Ils errent, souvent pieds nus, l’air hagard, dans les rues bondées comme dans les ruelles les plus isolées. Invisibles aux yeux de beaucoup, les personnes atteintes de troubles mentaux trouvent refuge dans la rue, exposées à tous les dangers. Une réalité alarmante que dénonce le bureau régional de l’Observatoire international des médias et des droits de l’Homme.



Santé mentale : une crise silencieuse qui hante les rues marocaines

Dans un communiqué officiel,  l’Observatoire alerte sur la présence croissante de personnes souffrant de troubles psychiques dans les espaces publics. Sans encadrement, ni soins, ni protection, ces individus – parfois inoffensifs, parfois involontairement agressifs – affrontent chaque jour les périls de la rue : circulation routière, malnutrition, violences, exploitation sexuelle, conditions de vie dégradantes

L’organisme met en lumière une triple menace : danger pour soi, pour les autres, et pour la dignité humaine. « Ces personnes vivent dans une détresse absolue, sans aucun accompagnement médical ou social », déplore-t-il. La nuit, elles dorment à même le sol, dans le froid. Le jour, elles errent sans but, maltraitées, ignorées, parfois violentées.

Dans ce contexte de désengagement, les femmes et les enfants souffrant de troubles mentaux apparaissent comme les plus vulnérables, notamment face aux risques d’exploitation sexuelle. Des cas de transferts forcés vers des villes éloignées ont même été signalés, témoignant d’une volonté d’éloignement plutôt que de prise en charge sérieuse.

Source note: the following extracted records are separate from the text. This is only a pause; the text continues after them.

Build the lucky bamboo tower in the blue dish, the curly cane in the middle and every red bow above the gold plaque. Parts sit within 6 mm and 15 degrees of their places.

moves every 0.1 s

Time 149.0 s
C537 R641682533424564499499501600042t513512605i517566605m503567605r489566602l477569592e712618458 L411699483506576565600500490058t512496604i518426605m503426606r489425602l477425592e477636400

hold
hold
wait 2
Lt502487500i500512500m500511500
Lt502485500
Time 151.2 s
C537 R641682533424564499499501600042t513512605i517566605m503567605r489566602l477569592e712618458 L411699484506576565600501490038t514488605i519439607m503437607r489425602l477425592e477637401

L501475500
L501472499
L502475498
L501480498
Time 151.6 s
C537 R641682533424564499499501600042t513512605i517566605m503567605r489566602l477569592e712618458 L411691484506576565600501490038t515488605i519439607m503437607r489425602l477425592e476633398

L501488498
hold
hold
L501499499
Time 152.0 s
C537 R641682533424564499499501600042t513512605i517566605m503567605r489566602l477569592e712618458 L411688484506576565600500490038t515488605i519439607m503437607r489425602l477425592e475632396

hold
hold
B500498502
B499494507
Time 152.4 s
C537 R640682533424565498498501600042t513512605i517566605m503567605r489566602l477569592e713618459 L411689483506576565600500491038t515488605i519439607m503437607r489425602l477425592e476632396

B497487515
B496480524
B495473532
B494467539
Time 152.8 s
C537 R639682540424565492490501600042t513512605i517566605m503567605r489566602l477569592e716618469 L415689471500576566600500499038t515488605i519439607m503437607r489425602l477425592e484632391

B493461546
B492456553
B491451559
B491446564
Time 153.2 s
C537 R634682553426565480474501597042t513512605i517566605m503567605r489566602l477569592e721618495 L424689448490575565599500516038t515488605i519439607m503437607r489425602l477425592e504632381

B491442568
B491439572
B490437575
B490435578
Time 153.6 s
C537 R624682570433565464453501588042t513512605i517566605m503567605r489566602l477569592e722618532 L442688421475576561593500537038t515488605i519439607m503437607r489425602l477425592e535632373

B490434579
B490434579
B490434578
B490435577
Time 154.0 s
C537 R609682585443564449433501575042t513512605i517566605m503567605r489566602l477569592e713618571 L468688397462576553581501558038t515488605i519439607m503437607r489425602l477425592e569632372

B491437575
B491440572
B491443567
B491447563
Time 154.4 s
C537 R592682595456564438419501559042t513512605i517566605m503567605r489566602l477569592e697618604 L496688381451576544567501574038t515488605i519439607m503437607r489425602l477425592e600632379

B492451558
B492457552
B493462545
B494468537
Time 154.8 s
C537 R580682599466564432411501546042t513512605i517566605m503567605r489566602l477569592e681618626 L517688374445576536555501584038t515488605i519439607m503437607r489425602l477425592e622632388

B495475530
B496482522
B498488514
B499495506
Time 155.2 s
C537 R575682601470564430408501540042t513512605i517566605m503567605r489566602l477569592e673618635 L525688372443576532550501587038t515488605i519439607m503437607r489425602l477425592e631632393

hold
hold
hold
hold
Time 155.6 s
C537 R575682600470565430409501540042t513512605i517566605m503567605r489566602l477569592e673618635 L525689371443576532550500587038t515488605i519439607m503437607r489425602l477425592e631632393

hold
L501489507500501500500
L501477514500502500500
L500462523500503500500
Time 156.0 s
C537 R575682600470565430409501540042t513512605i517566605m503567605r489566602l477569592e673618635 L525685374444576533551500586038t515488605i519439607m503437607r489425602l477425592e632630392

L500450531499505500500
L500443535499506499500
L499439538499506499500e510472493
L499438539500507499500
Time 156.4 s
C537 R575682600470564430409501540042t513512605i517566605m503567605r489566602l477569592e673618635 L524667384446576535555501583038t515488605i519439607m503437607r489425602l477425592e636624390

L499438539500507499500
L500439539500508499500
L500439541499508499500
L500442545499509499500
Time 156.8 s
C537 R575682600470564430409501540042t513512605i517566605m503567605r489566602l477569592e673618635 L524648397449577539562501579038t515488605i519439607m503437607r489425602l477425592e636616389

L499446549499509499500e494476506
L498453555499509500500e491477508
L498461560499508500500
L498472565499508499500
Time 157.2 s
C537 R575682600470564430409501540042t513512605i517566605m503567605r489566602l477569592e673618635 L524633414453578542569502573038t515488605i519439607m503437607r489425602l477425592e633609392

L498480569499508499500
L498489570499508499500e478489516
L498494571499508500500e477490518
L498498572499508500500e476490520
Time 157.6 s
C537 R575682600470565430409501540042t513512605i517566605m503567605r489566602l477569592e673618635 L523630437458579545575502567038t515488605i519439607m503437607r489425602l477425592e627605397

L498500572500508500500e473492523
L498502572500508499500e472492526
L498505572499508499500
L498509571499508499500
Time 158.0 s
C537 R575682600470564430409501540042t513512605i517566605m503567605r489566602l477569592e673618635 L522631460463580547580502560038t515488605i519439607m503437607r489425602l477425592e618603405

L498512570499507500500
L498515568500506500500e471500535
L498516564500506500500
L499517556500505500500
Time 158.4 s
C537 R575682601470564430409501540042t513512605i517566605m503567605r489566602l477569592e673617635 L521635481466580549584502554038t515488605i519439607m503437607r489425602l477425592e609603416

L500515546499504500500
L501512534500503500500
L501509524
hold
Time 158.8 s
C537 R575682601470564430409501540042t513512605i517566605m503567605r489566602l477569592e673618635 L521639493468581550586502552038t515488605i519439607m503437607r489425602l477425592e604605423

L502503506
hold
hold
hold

L’Observatoire pointe la responsabilité des autorités dans cette crise humanitaire, aggravée par un manque criant d’infrastructures psychiatriques et de personnel spécialisé. Le projet de loi 13-71, censé moderniser le dahir de 1959 relatif à la santé mentale, a été abandonné en septembre 2023 après plus de sept ans d’inactivité. Un recul jugé inacceptable.

Parmi les recommandations avancées, l’Observatoire plaide pour une répartition équitable des structures psychiatriques à travers le pays, une amélioration des équipements médicaux, et une augmentation significative du nombre de professionnels en santé mentale. Il insiste aussi sur la nécessité de lutter contre les addictions, identifiées comme un facteur aggravant majeur, et de créer des centres d’accueil et d’écoute pour les malades et leurs familles, dans une démarche de prévention et d’inclusion.

L’organisme propose également la création de brigades d’intervention médico-sociales, composées de professionnels de santé, d’agents de sécurité, de pompiers et de représentants des autorités locales, afin d’assurer une prise en charge immédiate et digne des personnes errantes souffrant de troubles mentaux.

La réhabilitation de l’hôpital psychiatrique de Berrechid, jugé essentiel dans le dispositif national, et la construction de nouvelles structures interrégionales figurent aussi parmi les priorités urgentes.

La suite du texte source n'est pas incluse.